At the end of the fire only about 160 buildings remained; most of these were to the north of the city. There were only 40 left standing in the former centre of the city. Uppsala House, located near St. John’s Church, is said to be one of the few surviving buildings that predate the fire (meaning, it was built before the fire incident, survived the disaster and is still standing).
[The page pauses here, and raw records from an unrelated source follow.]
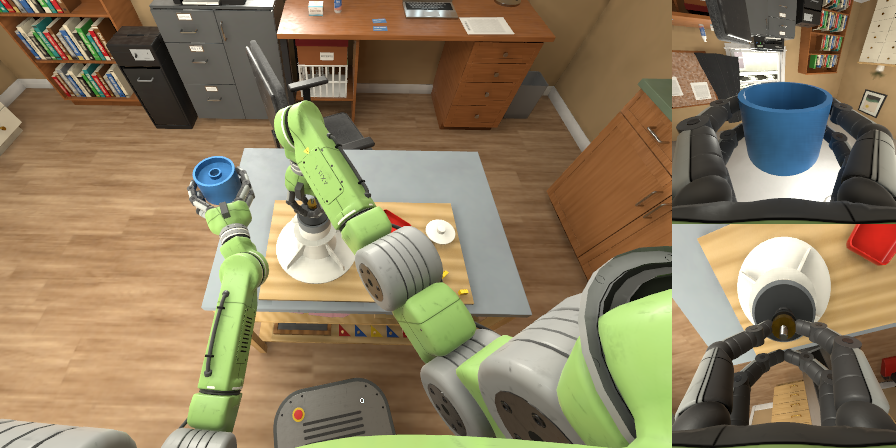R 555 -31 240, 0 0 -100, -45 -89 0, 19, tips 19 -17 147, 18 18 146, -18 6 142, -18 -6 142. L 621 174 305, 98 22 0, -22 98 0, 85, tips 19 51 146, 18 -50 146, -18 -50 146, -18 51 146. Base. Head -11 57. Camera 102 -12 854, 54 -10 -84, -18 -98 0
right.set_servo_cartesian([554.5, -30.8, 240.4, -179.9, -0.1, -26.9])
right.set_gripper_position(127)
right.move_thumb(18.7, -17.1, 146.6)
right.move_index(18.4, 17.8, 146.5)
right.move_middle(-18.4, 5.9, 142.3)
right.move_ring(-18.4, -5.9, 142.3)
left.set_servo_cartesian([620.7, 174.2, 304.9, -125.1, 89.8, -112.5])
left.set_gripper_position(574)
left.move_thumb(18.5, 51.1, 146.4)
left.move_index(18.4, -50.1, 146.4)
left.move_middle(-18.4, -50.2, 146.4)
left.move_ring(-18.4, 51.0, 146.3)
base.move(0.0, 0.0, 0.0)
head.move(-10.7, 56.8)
Some of its timbers have been dated to 1750.

==After the fire==
Following the fire the city was rebuilt. After the fire the rules that had required that there be no new stone buildings were reversed and it was now required to construct not only new buildings but also fences and outbuildings without using wood. The cornerstone of Tartu Town Hall was laid in 1782 and completed under the command of Johann Heinrich Bartholomäus Walther.

Catherine the Great found 25,000 rubles to ease the situation in Tartu after the fire, and the money was used to build a stone bridge across the river. The remains of this bridge can still be seen beneath the river Emajõgi, but the main part of the bridge was destroyed during the Second World War.